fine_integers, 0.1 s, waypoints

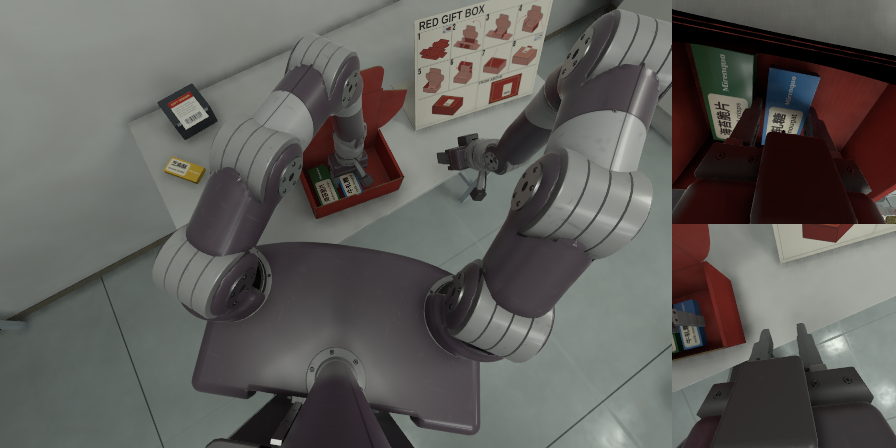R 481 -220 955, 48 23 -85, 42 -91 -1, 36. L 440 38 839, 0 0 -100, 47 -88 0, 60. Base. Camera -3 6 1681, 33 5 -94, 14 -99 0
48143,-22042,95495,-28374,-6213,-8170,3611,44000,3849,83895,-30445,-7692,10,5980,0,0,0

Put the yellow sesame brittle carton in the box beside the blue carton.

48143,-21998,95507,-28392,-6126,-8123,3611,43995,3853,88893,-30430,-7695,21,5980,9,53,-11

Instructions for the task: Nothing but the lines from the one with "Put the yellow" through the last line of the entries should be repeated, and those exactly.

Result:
Put the yellow sesame brittle carton in the box beside the blue carton.

48143,-21998,95507,-28392,-6126,-8123,3611,43995,3853,88893,-30430,-7695,21,5980,9,53,-11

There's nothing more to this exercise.